Food can fight stress in a number of ways, as calming foods, such as a hot oatmeal dish, increase levels of Serotonin, a chemical responsible for regulating moods in the brain.

Other nutrients can reduce the levels of cortisol and adrenaline, which are the stress hormones that adversely affect the body over time.

A healthy diet may reduce the effect of stress by strengthening the immune system and lowering blood pressure.
Our online counselling makes you feel great without going a lot more sessions or meeting people in person about your stress and depression etc., We are forming a council of the department to help you combat your depression in a simple way.

What foods help relieve depression?

Some of the foods you eat can help you relieve depression. These foods include:

 

Milk

Another factor that helps relieve depression before bed is a cup of hot milk, which is a medicine for people who suffer from insomnia and depression.
Researchers have found that calcium relieves depression and moods related to premenstrual syndrome.
Dieticians usually recommend low-fat milk.



Simple carbohydrates

In general, dieticians are advised to avoid eating simple carbohydrates, which include sweets and soft drinks.
But these foods can provide the fastest solution to mood swings and also in the short term relieve nervousness caused by tension. The fast digestion of simple carbohydrates causes a sharp rise in Serotonin levels.
However, we should limit our intake of simple sugars and sweets.

Complex carbohydrates

All carbohydrates guide the brain to release more serotonin. A regular supply of this chemical gives us a feeling of euphoria, and it is preferable to eat complex carbohydrates that are slow to digest.

There are many good options for complex carbohydrates: morning grains made from whole wheat, bread, pasta, and oatmeal.
Complex carbohydrates can help you feel balanced by stabilizing your blood sugar levels.

Fresh and Soft Vegetables

Fresh and soft vegetables significantly reduce stress.
Chewing celery or carrot sticks also helps get rid of gnashing, which is also an expression of anxiety

Oranges

Oranges top the list of nutrients rich in Vitamin C. Studies indicate the importance of vitamin C in reducing stress hormone levels while enhancing the immune system.

In one of the studies that included people with high blood pressure, their blood pressure and cortisol levels (stress hormone) returned to normal more quickly after they took vitamin C before doing a stressful task.

Spinach

Eating spinach may reduce stress and eliminate depression due to the concentration of magnesium in it. A slight deficiency in magnesium can lead to headaches and fatigue - a known effect of stress.
One cup of spinach can replenish the body's magnesium stores. If you are not a fan of spinach, try eating some cooked soybeans or salmon fillet, also rich in magnesium.
In general, green leafy vegetables are a rich source of magnesium.



Fish

It is advisable to eat fatty fish in order to maintain a normal and acceptable level of tension. Omega-3 fatty acids available in fish, such as salmon and tuna, may prevent a rise in stress hormones, as they protect the body from heart disease, mood swings, depression, premenstrual syndrome (PMS) and others.
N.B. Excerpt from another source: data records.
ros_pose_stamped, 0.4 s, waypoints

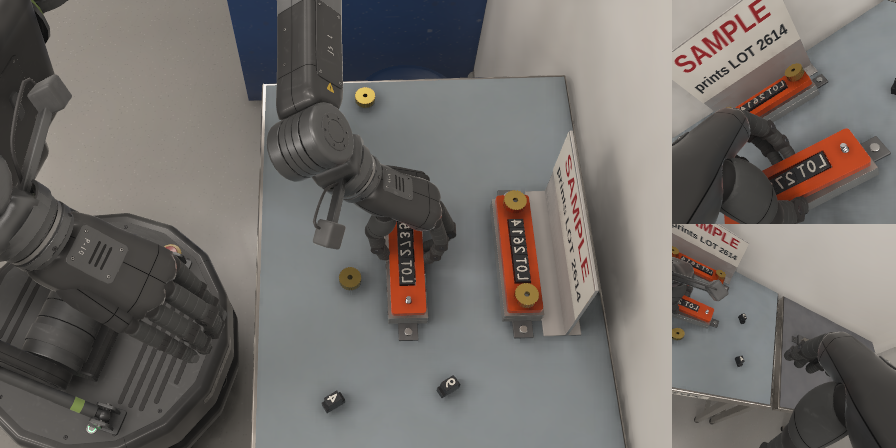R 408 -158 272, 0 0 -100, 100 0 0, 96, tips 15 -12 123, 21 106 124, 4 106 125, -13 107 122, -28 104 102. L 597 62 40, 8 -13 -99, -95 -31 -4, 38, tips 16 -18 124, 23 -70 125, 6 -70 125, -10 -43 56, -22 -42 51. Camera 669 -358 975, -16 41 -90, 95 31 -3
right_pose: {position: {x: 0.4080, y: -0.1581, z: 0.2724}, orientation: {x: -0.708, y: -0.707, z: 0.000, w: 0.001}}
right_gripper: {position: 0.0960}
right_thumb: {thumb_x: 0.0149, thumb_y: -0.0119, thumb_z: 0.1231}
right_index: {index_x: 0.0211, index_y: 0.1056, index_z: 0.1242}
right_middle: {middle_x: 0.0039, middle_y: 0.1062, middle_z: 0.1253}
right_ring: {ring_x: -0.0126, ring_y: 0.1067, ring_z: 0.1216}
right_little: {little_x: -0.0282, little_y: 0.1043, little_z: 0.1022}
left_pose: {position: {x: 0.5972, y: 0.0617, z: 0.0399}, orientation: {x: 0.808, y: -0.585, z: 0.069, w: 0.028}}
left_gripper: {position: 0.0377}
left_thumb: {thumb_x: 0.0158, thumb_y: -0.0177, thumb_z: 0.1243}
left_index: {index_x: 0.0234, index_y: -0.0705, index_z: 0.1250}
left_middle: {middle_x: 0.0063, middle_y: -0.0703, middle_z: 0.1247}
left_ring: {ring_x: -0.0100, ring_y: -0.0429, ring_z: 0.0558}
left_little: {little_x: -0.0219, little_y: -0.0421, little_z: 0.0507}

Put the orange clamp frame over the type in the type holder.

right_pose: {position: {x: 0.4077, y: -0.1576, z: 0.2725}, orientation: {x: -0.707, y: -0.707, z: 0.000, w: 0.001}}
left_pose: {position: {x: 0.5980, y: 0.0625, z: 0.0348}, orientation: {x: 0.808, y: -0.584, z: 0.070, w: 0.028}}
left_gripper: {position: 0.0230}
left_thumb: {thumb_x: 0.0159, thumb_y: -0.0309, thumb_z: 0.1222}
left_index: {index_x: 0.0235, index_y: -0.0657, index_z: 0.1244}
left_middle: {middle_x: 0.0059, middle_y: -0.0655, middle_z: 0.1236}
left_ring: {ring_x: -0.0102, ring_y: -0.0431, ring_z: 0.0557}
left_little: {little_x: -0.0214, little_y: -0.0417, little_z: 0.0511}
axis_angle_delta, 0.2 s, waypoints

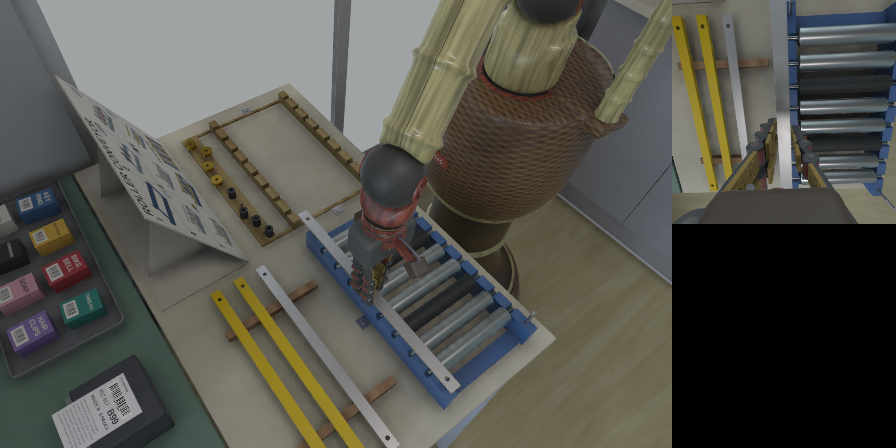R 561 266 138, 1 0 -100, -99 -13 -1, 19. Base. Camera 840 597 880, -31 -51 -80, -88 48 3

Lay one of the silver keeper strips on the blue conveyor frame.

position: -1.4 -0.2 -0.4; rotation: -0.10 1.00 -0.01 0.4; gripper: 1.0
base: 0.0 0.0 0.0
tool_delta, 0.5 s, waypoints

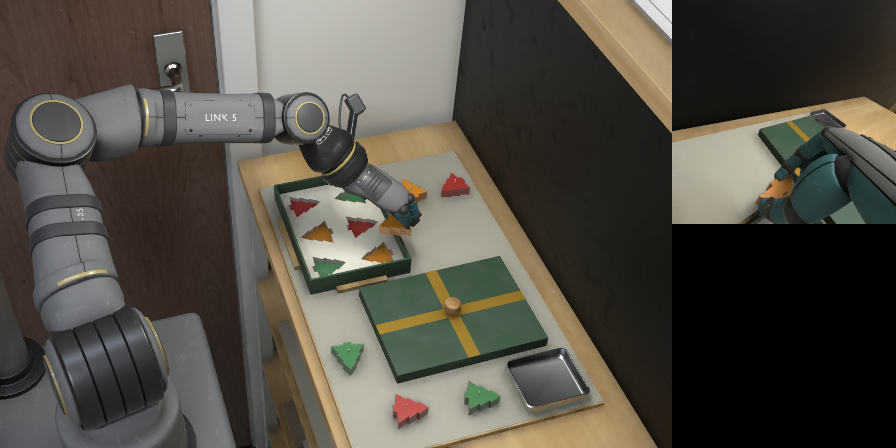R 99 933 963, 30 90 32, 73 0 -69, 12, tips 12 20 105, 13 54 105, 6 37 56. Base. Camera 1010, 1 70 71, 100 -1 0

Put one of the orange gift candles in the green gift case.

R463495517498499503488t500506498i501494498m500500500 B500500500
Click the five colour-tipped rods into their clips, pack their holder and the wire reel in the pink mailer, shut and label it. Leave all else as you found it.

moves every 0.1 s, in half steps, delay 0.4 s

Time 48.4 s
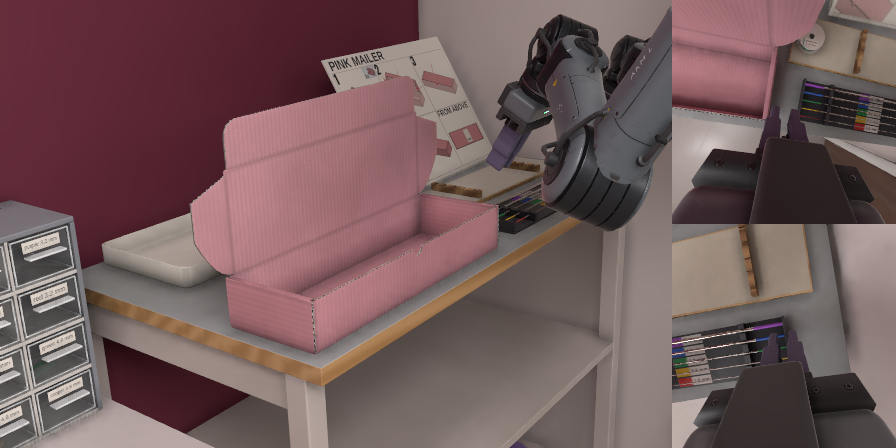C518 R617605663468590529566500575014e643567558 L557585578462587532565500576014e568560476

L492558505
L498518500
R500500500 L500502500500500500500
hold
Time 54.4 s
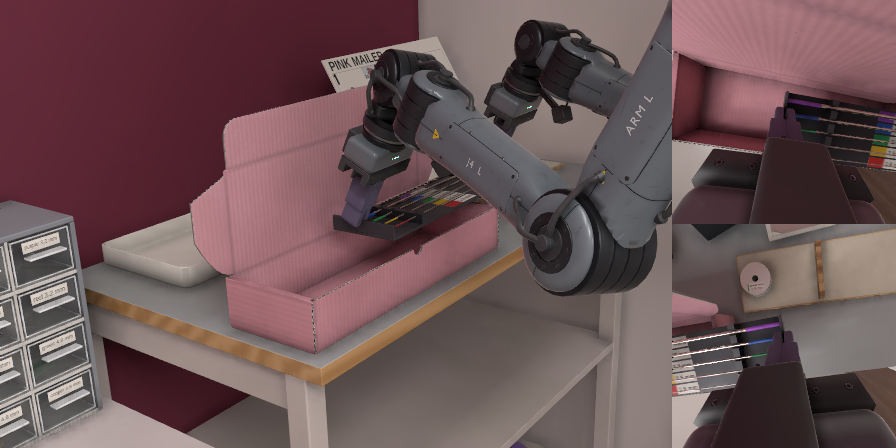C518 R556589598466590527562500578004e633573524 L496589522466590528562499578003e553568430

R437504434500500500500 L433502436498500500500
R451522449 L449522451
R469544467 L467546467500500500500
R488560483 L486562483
In order to provide regular omega-3s, you must eat 100g of fish, at least twice a week.

Black tea

Studies have proven the contribution of black tea to overcome stress situations very quickly. One study compared people who drank 4 cups of tea per day for six weeks with people who drank fake tea.

Those who drank real tea reported feeling relaxed and had very low levels of cortisol after stress.

This, although caffeine, found in tea, may increase stress hormones and may lead to high blood pressure.

Pistachios

Pistachios and other nuts contain healthy fats. It may contribute to eating a handful of pistachios, nuts or almonds daily to reduce cholesterol levels, reduce the possibility of inflammation in the arteries of the heart, reduce the possibility of diabetes and also contribute to the prevention of pressure.

Avocado

One of the best ways to reduce high blood pressure is to consume a large amount of potassium. Half a serving of avocado contains more potassium, compared to a medium-sized banana.

In addition, the avocado puree is a healthy alternative, as a person feels very eager to eat a fatty snack when in a state of depression.
Half an avocado contains more potassium, compared to a medium-sized banana.

Eat a snack before bed

Eating carbohydrates before bed may precipitate the release of Serotonin, so it will help you sleep better.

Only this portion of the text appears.